Глава VII. Попрошайки
Художник Калло[41], — кто ж не знает этого имени, тем более после гофмановских «в манере Калло», — создал несколько превосходных портретов итальянских нищих; на одном из них[42] — парень в невообразимых лохмотьях; он тащит свои пожитки и большое знамя с надписью «Capitano de Baroni»; не верится, чтобы этакая бродячая тряпичная лавка существовала в действительности, и, признаться, в самой Италии мы такой не видели, ибо там у нищего мальчишки вся одежда зачастую состоит из жилета, в коем на подобные лохмотья не хватит материи; но мы увидели такое здесь на севере.
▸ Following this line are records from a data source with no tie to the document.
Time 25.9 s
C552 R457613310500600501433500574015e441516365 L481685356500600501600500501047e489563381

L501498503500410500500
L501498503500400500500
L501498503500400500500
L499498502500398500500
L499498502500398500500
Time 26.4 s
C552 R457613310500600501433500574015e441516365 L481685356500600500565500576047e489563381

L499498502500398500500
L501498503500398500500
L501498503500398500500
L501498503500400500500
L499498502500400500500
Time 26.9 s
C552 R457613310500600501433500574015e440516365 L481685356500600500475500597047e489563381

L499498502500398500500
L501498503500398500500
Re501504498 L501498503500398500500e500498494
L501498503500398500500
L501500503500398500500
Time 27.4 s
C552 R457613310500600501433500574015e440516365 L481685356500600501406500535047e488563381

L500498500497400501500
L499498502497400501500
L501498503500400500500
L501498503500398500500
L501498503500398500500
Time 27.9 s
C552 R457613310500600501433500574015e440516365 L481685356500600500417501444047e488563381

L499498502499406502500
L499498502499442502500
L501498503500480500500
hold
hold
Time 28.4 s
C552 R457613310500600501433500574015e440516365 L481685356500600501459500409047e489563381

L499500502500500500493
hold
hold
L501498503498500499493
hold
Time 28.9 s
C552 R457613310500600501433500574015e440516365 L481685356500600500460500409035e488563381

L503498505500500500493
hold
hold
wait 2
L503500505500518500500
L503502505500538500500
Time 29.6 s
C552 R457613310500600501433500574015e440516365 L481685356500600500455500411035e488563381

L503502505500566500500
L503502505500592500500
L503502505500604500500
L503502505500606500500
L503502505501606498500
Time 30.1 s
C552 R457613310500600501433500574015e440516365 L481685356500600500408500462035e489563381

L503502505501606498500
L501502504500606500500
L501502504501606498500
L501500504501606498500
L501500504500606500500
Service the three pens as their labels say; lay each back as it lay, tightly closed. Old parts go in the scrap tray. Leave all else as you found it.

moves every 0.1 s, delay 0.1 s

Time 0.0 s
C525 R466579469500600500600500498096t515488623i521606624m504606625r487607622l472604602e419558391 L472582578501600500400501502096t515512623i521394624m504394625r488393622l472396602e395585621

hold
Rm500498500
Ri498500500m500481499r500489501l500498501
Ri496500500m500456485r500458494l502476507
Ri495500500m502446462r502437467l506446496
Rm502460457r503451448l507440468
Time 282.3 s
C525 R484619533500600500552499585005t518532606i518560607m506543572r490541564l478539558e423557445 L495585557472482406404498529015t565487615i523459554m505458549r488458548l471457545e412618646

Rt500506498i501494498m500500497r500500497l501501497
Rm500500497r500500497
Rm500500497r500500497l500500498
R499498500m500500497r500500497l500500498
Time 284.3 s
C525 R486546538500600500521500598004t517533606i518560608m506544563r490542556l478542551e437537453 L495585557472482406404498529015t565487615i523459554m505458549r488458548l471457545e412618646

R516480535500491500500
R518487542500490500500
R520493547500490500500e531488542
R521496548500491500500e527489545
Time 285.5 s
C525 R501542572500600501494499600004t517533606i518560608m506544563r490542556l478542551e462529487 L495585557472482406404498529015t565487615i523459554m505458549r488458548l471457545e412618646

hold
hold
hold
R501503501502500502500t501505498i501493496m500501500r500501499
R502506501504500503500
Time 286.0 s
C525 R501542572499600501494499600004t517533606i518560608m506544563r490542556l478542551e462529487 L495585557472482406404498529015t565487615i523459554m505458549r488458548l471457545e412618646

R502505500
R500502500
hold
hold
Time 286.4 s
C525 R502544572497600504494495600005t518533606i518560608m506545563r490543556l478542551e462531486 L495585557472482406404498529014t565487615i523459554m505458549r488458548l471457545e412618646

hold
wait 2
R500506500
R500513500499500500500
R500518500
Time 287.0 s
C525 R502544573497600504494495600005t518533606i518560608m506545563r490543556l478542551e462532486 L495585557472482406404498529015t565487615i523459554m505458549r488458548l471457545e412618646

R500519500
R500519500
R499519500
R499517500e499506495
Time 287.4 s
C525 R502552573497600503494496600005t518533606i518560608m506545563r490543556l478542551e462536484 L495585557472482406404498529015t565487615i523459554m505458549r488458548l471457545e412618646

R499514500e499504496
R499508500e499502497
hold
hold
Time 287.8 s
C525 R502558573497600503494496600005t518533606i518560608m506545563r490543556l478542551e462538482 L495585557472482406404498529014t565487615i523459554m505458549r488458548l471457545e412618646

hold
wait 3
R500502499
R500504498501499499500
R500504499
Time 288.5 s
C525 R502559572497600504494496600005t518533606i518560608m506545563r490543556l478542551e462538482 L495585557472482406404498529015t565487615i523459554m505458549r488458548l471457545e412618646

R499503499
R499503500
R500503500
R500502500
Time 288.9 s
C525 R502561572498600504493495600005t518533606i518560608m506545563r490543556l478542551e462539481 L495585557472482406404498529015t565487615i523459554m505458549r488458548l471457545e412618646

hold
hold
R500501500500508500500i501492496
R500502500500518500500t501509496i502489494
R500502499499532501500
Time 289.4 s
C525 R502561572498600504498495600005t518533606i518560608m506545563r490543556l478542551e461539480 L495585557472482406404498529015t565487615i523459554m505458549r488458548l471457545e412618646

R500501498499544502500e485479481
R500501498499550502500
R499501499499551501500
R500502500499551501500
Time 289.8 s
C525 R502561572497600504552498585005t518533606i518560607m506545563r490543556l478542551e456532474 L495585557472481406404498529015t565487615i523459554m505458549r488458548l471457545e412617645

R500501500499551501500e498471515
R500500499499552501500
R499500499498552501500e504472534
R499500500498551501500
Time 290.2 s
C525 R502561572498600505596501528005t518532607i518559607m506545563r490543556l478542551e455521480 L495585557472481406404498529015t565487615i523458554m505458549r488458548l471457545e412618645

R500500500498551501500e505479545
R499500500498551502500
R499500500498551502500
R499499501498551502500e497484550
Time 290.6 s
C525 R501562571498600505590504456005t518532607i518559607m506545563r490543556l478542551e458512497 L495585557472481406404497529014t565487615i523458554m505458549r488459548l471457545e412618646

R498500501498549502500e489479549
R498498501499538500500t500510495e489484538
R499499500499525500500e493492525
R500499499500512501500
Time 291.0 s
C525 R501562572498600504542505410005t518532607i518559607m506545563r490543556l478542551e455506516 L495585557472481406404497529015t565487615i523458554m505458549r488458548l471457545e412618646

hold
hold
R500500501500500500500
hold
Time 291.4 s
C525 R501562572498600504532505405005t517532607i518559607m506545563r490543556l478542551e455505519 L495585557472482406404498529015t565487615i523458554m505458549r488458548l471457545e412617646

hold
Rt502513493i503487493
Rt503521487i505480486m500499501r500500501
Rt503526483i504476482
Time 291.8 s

Возле канала, соединяющего Венерн и Виген, на тощем сухом плоскогорье торчали, точно чертополохи, скрашивающие убогий пейзаж, двое нищих мальчишек, до того оборванных, до того обтрепанных и картинно чумазых, что мы решили, будто перед нами — оригиналы Калло либо же это затея предприимчивых родителей, желающих привлечь внимание путешественников и побудить их расщедриться; природе такого не создать; отрепья были прилажены до того дерзновенно, что каждый из мальчиков вмиг преобразился в Capitano de Baroni.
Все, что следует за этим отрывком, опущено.